A MONSIEUR LE MARQUIS DE VILLETTE(167).
LES ADIEUX DU VIEILLARD.

A Paris, 1778.
Adieu, mon cher Tibulle, autrefois si volage, 
Mais toujours chéri d’Apollon, 
Au Parnasse fêté comme aux bords du Lignon, 
Et dont l’amour a fait un sage. 
Des champs élysiens, adieu, pompeux rivage, 
De palais, de jardins, de prodiges bordé, 
Qu’ont encore embelli, pour l’honneur de notre âge, 
Les enfants d’Henri Quatre, et ceux du grand Condé. 
Combien vous m’enchantiez, Muses, Grâces nouvelles, 
Dont les talents et les écrits 
Seraient de tous nos beaux esprits 
Ou la censure ou les modèles! 
Que Paris est changé! les Welches n’y sont plus; 
Je n’entends plus siffler ces ténébreux reptiles, 
Les Tartuffes affreux, les insolents Zoïles. 
J’ai passé; de la terre ils étaient disparus(168).
Mes yeux, après trente ans, n’ont vu qu’un peuple aimable, 
Instruit, mais indulgent, doux, vif, et sociable. 
Il est né pour aimer: l’élite des Français 
Est l’exemple du monde, et vaut tous les Anglais. 
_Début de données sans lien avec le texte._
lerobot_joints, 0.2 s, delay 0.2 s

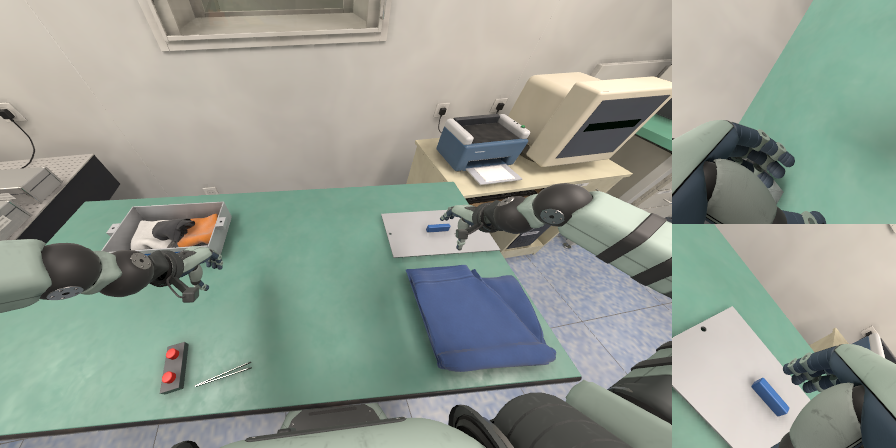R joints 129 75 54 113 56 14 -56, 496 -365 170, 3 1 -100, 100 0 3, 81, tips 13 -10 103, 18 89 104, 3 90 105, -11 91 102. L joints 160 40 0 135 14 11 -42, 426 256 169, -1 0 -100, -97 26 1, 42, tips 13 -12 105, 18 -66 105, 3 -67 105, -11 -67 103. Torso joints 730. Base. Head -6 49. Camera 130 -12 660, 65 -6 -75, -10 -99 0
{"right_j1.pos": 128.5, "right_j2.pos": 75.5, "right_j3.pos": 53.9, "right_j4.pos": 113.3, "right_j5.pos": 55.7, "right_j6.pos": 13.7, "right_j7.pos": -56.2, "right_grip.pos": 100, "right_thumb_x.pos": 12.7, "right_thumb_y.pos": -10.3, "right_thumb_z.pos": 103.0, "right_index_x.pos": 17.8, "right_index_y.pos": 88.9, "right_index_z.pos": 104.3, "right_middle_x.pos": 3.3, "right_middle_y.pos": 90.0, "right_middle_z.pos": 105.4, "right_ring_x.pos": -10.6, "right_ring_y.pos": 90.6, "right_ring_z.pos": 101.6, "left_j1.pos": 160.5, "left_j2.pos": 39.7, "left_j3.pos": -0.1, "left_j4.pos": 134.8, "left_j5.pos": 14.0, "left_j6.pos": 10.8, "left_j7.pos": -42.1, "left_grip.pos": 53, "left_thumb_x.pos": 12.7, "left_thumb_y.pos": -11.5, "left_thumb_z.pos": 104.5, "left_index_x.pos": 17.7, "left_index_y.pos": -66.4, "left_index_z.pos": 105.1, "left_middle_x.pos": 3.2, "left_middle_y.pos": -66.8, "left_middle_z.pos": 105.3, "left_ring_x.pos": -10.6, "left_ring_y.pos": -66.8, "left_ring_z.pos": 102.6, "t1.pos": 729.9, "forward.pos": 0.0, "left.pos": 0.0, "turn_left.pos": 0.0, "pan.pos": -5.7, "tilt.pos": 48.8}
De la société les douceurs désirées 
Dans vingt États puissants sont encore ignorées: 
On les goûte à Paris; c’est le premier des arts: 
Peuple heureux, il naquit, il règne en vos remparts. 
Je m’arrache en pleurant à son charmant empire; 
Je retourne à ces monts qui menacent les cieux, 
A ces antres glacés où la nature expire: 
Je vous regretterais à la table des dieux(169).